The Teflon Don, Mafia Boss John Gotti (deceased from natural causes in prison, by golly) was loved by the residents of his old neighborhood, was a generous contributor to hospitals that help abused children, and to Hale House, which cared for infants exposed to illegal drugs.
That didn’t change the fact that John Gotti was John Gotti. Head of Murder Incorporated, and someone you probably shouldn’t follow into an alley at 2 am on a Saturday morning.
When Crosby Stills and Nash penned, “Teach your Children Well” they were not singing about John Gotti.
And for gosh sakes I’m not comparing our Rose-bedecked, dapper-dappled Teflon Don with the guy from Murder Incorporated. I’m just sayin’ that, good deeds notwithstanding, it’s time maybe for the CBC to pull the plug on the antics, the rhetoric and the borderline balkanism that Mr.

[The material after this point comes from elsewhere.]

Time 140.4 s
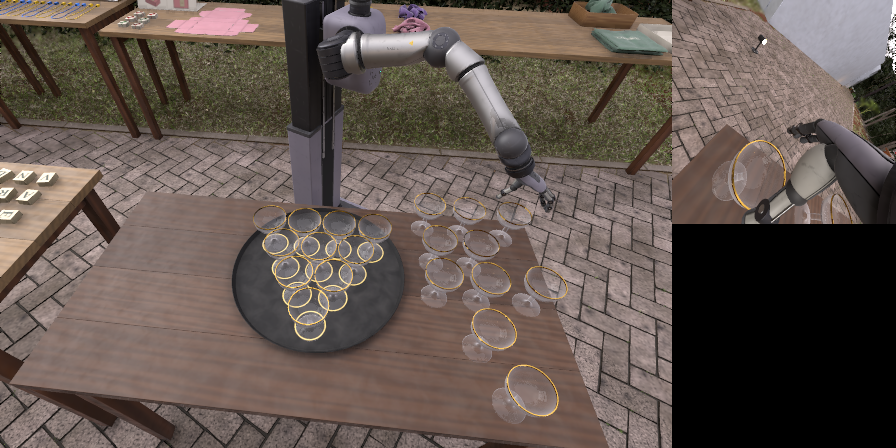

Cherry is bringing to the airwaves at a chock a block and frankly scary rate.
Cherry, in an on-camera rant a few weeks ago (sounding somewhat Stalinesque, while we’re on the topic of Russian misdemeanors) even posted a verbal warning - a little pas de deux, sprinkled liberally with that oh so dainty jingoist rhetoric - that Alex the Great better watch his back lest some dull-meloned Canadian farm boy, not quite enamored of his boyish celebrations, greet him in the crease during one of those goal celebrations and “cut him in half.”
Please let this nifty piece of Canadian-exuberance sink in, for just a moment.
And forget the good deeds and the loving portraits painted of our boys in Afghanistan. And the beautiful little moments shared with our up-and-coming boys of winter. And his lovely dog Blue.
Forget all that, and remember what Don Cherry said, with muffled glee on our tax-funded network.
Don Cherry said someone’s “gonna’ cut him in half.”
And left unsaid, but certainly implied, was the concomitant fact that Alex Ovechkin would deserve it.
In the same piece Mr. Cherry teed up a clip of some black soccer players celebrating after scoring a goal.
He stared into the camera and warned aspiring young players that this was un-Canadian and not the way we civilized lads from the great White North do it.
Implied here, well, it’s actually too distasteful for me to imply. I’m wondering why the clip was of black players celebrating and not some English star or some Italian player sliding along the grass.
What’s implied in the clip is less important than what’s implicitly inferred by the clip. Inferred by me and some others, who have stated categorically that it made them very uncomfortable.
Let’s just say that Crosby Stills and Nash didn’t have Don Cherry in mind either, when they penned that seminal song on mentoring.
Let me put Mr. Cherry on notice here.
There is no place on any network anywhere and especially not on the CBC for that type of rhetoric.
We’re too busy right now, but perhaps there will be a time, when this economic tsunami subsides, for an MP to take this to Parliament.